There will also be on-line news articles and research publications that will be required reading before some of the lectures.


HW1 due Feb. 7 before class
HW2 due Mar. 7 11:59pm
HW3 due Apr. 17 before class


Feb. 21 IDS/Network Sniffers VM image for Lab please download this and install VMware. (Location Engineering Center 1505, during class)
Feb. 24 Java network programming (Location Engineering Center 1505, 7pm-9pm Not graded Optional)
Mar. 20 Firewalls, and Network Vulnerability Scanners VM image for Lab please download this and install VMware. (Location Engineering Center 1505, during class)

Lectures (tentative)

Lab: Firewalls, and Network Vulnerability Scanners

The topic and list of required readings are below.

week and date Book Topic and Required Reading
week 1, Jan 24th Course Overview and Introduction to Network Security [slides on blackboard]
week 2, Jan 31st chapter 23 Firewalls [slides on blackboard]

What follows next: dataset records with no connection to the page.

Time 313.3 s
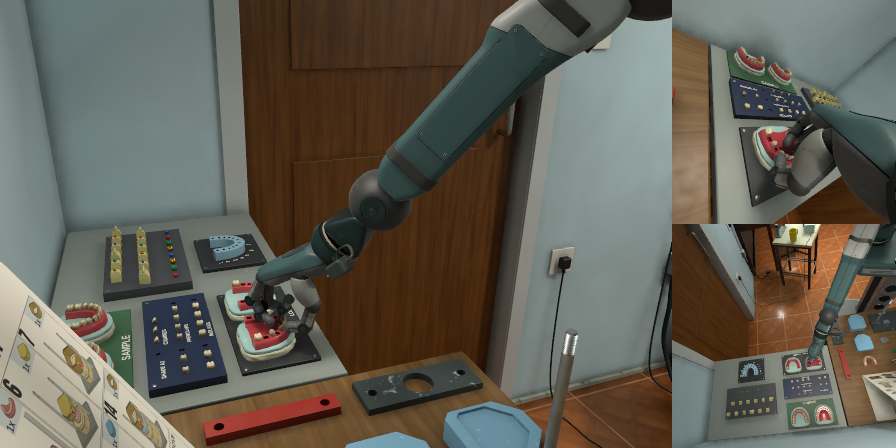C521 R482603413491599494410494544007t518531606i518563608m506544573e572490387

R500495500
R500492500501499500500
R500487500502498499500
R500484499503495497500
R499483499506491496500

Chapman, "Network (In)Security Through IP Packet Filtering"
week 3, Feb 7th Malware [slides on blackboard]
The Crimeware Landscape: Malware, Phishing, Identity Theft and Beyond, DHS, SRI, APWG Report, October 2006
THE PARTNERKA . WHAT IS IT, AND WHY SHOULD YOU CARE?, Dmitry Samosseiko, SophosLabs tech report 2009
The Underground Economy of Spam: A Botmaster.s Perspective of Coordinating Large-Scale Spam Campaigns, Brett Stone-Grossx, Thorsten Holzz, Gianluca Stringhinix, and Giovanni Vigna, LEET 2011
Measuring Pay-per-Install: The Commoditization of Malware Distribution, Juan Caballero, Chris Grier, Christian Kreibich, Vern Paxson, Usenix Security 2011
HW1 Due
week 4, Feb 14th chapters 4,5,6 Guest Lecuter: Professor Angelos Stavrou
week 5, Feb 21st Intrusion Detection Systems [slides on blackboard]
Lab: IDS/Network Sniffers [instructions on blackboard under assignments]
week 6, Feb 28th Chapters 17,18,19 Virtual Private Networks (IPsec/IKE)
week 7, Mar 6th DNS Security
Routing Protocol Security (BGP)
week 8, Mar 13th Spring Break
week 9, Mar 20th DDoS Attacks and Mitigation
Lab:Firewalls/Network Scanners
week 10, Mar 27th Chapters 20,25 Email Security
Midterm Review
week 11, Apr 3rd Midterm
week 12, Apr 10th Wireless Security
Embedded Device Security
week 13, Apr 17th Privacy/Anonymity
Cloud Security
week 14, Apr 24th LDAP/OAuth
Web Security
week 15, May 1st TBD (Possible topics Browser Security Models, HCI and Network Security, Cellular Network Security)
Final May 15th 4:30-7:15 Final Project Presentations

Honor Code:

Please read and adhere to the University's Academic Honesty Page, GMU Honor Code, CS Department Honor Code

Disability Statement:

If you have a documented learning disability or other condition that may affect academic performance you should:
1) Make sure this documentation is on file with the Office of Disability Services.
All academic accommodations must be arranged through the ODS.
2) Talk with me to discuss your accommodation needs.

Other Usefull Resources:

Writing Center: A114 Robinson Hall; (703) 993-1200;
University Libraries: .Ask a Librarian.
Counseling and Phychological Services (CAPS): (703) 993-2380;
University Policies: The University Catalog,, is the central resource for university policies affecting student, faculty, and staff conduct in university affairs.